State of X (Twitter) Engagement 2026: What 983 Replies on One Account Actually Did
A field report from one indie account's real data: 983 replies, 224 follower attributions. Replies to people who engaged you first beat cold replies ~5x.
On this page · 10 sections
- The one number that should change how you reply
- Engagement score, defined (so you can audit us)
- Finding 1: Warm beats cold by ~5×. Reply where you're already wanted.
- Finding 2: Small accounts reciprocate. Big accounts mostly don't.
- Finding 3: Two clocks matter — roughly noon and 8pm.
- Finding 4: The first three words of a reply move the number.
- Finding 5: ~80% of your growth is ambient. Stop trying to attribute every follow.
- Putting it together: the playbook these numbers imply
- The honest methodology section
- A closing note on doing this at scale
The one number that should change how you reply
We logged 7,756 actions on a single X account (@thedeepflux, indie-hacker / micro-SaaS niche) over several weeks of an autonomous agent running real engagement. Of those, 983 replies had their actual engagement scraped back — likes, replies, and bookmarks counted after the fact. We also recorded 224 new-follower attributions.
Here is the finding that mattered more than any other:
Replies to people who engaged YOU first — notifications and mentions — averaged 5.8 engagement. Cold replies (you sliding into a stranger's thread) averaged 0.8 to 1.3. That is roughly a 5× gap.
Run the math both ways and it holds: against the high end of cold (1.3) it's 4.5×; against the low end (0.8) it's 7.2×; midpoint is about 5.5×. Call it 5×. Same account, same voice, same AI writing the replies, same time windows. The only variable that moved was who started the conversation — and it moved the outcome by roughly 5 to 1.

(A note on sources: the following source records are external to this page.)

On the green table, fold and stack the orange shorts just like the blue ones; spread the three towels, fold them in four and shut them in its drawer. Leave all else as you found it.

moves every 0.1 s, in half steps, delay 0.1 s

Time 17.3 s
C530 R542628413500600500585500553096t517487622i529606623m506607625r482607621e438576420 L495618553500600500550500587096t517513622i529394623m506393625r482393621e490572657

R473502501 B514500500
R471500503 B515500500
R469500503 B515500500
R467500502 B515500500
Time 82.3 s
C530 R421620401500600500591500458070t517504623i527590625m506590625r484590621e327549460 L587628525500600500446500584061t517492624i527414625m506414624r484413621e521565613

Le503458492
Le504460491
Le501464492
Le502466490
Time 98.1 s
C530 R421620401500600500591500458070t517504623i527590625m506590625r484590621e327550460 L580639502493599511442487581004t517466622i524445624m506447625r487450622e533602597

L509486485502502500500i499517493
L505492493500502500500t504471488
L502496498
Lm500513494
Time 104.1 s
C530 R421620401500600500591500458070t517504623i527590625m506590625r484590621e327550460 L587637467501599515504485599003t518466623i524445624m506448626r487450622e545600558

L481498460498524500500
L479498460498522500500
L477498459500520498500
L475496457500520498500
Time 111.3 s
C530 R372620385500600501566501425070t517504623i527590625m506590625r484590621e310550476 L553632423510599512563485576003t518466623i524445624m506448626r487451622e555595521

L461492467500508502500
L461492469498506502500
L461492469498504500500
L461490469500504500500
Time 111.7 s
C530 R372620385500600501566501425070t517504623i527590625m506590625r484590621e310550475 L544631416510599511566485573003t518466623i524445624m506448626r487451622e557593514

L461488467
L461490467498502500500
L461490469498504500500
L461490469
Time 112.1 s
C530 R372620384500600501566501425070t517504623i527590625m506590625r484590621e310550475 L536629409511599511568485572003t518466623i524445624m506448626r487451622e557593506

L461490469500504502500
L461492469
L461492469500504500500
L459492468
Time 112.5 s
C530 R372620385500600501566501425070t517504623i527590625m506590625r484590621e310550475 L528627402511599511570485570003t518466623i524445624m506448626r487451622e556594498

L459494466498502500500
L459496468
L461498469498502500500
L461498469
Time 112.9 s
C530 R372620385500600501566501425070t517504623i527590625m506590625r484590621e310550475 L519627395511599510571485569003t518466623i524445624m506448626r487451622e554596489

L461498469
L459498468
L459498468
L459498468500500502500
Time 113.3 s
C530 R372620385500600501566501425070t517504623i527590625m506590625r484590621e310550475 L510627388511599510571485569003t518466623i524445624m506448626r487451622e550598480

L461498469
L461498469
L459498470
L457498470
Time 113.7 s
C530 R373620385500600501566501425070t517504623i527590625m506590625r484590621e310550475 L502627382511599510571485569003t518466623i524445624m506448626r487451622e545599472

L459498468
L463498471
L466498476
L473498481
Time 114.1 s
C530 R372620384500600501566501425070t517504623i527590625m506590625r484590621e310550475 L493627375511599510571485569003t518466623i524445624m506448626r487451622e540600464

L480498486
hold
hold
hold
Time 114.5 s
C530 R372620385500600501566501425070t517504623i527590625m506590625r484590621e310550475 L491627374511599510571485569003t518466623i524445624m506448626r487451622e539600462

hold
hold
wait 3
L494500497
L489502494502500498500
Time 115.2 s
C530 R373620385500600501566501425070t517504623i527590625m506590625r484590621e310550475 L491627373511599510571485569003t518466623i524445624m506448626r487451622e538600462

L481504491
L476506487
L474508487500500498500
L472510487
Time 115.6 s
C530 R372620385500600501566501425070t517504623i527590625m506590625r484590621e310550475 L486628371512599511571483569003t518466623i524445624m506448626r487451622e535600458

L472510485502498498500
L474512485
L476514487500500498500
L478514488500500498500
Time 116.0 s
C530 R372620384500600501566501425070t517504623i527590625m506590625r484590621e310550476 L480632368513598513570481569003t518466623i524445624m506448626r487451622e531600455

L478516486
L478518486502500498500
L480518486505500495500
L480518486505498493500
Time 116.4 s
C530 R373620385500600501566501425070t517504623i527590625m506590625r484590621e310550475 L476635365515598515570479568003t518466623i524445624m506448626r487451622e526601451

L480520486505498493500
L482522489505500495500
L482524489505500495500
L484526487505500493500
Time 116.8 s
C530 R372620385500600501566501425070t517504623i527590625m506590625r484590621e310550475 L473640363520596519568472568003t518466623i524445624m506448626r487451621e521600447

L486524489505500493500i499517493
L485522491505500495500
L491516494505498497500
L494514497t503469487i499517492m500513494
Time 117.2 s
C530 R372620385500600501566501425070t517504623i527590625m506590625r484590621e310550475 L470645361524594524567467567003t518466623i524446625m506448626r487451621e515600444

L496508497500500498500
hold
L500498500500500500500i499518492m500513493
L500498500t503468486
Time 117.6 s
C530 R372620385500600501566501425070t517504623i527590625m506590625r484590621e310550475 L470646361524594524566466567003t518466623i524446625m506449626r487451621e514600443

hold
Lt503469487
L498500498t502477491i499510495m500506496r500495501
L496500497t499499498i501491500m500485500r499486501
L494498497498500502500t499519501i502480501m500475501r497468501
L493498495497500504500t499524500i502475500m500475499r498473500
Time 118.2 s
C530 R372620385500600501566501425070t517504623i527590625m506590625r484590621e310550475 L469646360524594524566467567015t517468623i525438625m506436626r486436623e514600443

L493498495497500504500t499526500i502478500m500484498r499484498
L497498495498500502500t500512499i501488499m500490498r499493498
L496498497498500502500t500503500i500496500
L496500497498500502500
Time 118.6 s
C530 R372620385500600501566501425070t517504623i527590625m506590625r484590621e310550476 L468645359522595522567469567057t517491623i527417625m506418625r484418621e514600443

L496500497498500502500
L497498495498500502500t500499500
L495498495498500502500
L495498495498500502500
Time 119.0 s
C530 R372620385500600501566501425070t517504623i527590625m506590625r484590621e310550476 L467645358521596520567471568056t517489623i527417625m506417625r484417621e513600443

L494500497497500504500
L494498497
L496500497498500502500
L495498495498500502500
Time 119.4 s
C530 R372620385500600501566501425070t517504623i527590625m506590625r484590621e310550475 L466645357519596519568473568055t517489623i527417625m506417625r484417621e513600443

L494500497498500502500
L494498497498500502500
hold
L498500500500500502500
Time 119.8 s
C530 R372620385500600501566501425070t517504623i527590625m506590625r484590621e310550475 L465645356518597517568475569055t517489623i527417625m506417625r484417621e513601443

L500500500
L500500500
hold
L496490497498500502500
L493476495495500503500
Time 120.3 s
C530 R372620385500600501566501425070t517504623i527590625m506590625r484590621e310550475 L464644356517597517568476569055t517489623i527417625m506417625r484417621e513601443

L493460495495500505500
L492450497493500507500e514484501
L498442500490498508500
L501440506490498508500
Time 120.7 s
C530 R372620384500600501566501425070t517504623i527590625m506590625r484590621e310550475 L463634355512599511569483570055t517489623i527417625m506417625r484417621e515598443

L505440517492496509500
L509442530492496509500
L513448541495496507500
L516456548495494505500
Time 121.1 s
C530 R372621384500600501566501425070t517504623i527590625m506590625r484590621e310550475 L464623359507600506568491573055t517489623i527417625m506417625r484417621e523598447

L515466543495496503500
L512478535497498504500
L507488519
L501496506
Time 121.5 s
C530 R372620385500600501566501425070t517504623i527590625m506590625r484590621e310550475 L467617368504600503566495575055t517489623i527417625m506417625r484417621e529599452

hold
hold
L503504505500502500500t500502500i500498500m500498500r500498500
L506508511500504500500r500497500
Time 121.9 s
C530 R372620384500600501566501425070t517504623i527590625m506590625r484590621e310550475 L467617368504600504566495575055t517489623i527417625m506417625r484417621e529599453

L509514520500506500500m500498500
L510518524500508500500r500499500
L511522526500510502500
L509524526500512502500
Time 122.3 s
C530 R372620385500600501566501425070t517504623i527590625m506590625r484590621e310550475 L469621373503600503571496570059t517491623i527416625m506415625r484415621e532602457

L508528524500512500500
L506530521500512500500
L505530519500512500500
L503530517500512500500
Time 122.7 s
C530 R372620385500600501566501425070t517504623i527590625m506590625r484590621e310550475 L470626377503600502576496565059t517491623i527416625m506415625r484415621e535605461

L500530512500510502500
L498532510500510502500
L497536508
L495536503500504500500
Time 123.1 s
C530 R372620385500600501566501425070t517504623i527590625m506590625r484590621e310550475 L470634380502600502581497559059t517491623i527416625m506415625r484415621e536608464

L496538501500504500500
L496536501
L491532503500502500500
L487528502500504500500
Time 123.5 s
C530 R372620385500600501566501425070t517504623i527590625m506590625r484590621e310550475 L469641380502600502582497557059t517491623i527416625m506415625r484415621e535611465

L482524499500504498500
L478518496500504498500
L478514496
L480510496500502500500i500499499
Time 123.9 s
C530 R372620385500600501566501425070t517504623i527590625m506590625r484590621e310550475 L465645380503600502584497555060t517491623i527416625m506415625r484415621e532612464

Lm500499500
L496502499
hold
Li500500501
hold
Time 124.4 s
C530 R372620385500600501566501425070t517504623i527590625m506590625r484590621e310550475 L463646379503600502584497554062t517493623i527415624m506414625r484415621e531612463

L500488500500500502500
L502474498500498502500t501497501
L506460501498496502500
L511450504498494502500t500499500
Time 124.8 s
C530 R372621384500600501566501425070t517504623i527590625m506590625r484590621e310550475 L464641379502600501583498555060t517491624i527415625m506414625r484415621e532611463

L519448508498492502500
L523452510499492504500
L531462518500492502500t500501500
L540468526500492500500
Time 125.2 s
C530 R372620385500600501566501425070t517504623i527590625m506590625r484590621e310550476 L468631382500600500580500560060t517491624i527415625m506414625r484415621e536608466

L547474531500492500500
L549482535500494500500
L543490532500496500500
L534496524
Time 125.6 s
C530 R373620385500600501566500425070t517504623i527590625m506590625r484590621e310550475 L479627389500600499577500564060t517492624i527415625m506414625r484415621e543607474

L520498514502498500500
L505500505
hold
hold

That's not a hack. It's reciprocity, and it's the most under-used lever on the platform.
One honest caveat up front, because the rest of this report leans on it: this is one account's data, n in the hundreds, in a single niche. It is a field report, not a universal law. We're publishing the actual numbers so you can argue with them, replicate them, or beat them — not so you can treat them as gospel. Where the sample is thin (it often is), we'll say so.
Engagement score, defined (so you can audit us)
Every number here uses one formula:
engagement = likes + 3×replies + 5×bookmarks
Bookmarks are weighted heaviest because a bookmark is the closest thing X gives you to "this was actually useful, I want it later" — real value capture, not a casual thumb. Replies are weighted 3× because they cost the other person effort and signal a live conversation. Retweets are excluded entirely; in our data they were too noisy to mean anything consistent. You may weight these differently — that's fine, the rank order of findings barely moves if you do.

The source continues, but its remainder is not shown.